3.6. Analysis of Tumor Immune Infiltration and System Immunity

The effects of JP on the tumor-associated immune infiltrates were analyzed by FACS using the gating strategy defined in Figure 6A. Compared with the αPD-L1 group, there was no significant change in total leukocyte abundance in the gavage group (Figure 6B), but the differentiation of T-cell subtypes changed significantly (Figure 6C–G). A higher density of CD8+ T cells was observed in S2 and S3 groups (Figure 6D). It is noteworthy that αPD-L1 treatment resulted in a noticeable reduction in CD4+ T cells, whereas the administration of JP recovered and improved the ratio of CD4+ T cells; moreover, it led to a remarkable increase in Th17 cells, particularly in the S3 group. To understand how SCFAs increase CD8+ T cells in tumor-infiltrating lymphocytes, JP-treated and untreated mice mesenteric lymph nodes were isolated for RNA-sequencing (RNA-Seq). In the JP treatment group, many T-cell-associated genes were upregulated, especially the activated CD4+ T cells and CD8+ T cells, suggesting that JP could promote CD8+ T-cell activation in mesenteric lymph nodes (Figure 6H).
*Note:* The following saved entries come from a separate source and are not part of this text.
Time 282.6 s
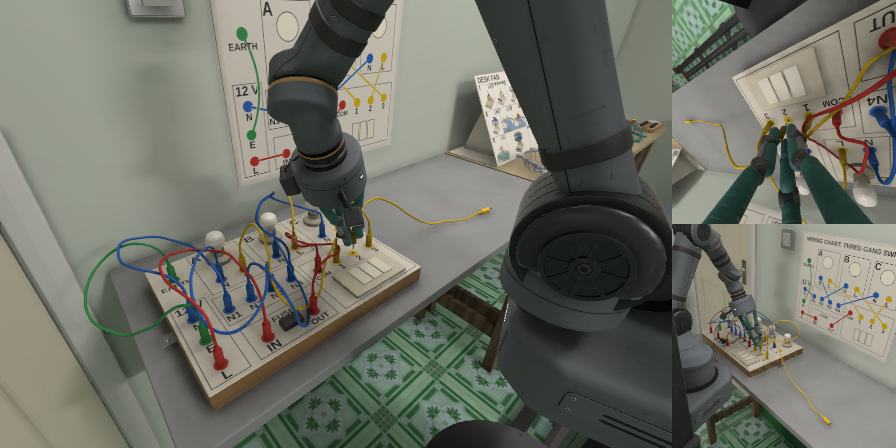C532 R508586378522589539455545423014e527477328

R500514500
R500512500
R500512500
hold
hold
Gene set enrichment analysis (GSEA) shows that both gene sets directly associated with T cells were significantly upregulated, including T-cell differentiation and T-cell activation in mesenteric lymph nodes after JP treatment (Figure 6I). This also explains the origin of CD8+ T cells in tumors. These data suggest that, consistent with the growth rate of tumor volume, JP with smaller particle size can increase the population of CD8+ T cells in tumor-infiltrating lymphocytes.
A systematic antitumor immune response, in terms of the composition of immune cells in spleen, was determined by FACS. As shown in Figure 7A–D, the percentage of total leukocytes (CD45), NK cells (NK 1.1), and B cells (CD19) increased as the particle size of JP was reduced. Given the fact that NK cells destroy foreign cells (e.g., tumor cells) without prior sensitization, it is concluded that the systematic immunity was enhanced by the uptake of JP. Interestingly, the percentage of CD8+ T cells, CD4+ T cells, and Th17 cells did not show a significant change in spleen. In fact, the levels fell slightly with a decrease in particle size (Figure 7E–G), suggesting that the ultrafine JP particles were more advantageous in avoiding excess immune response.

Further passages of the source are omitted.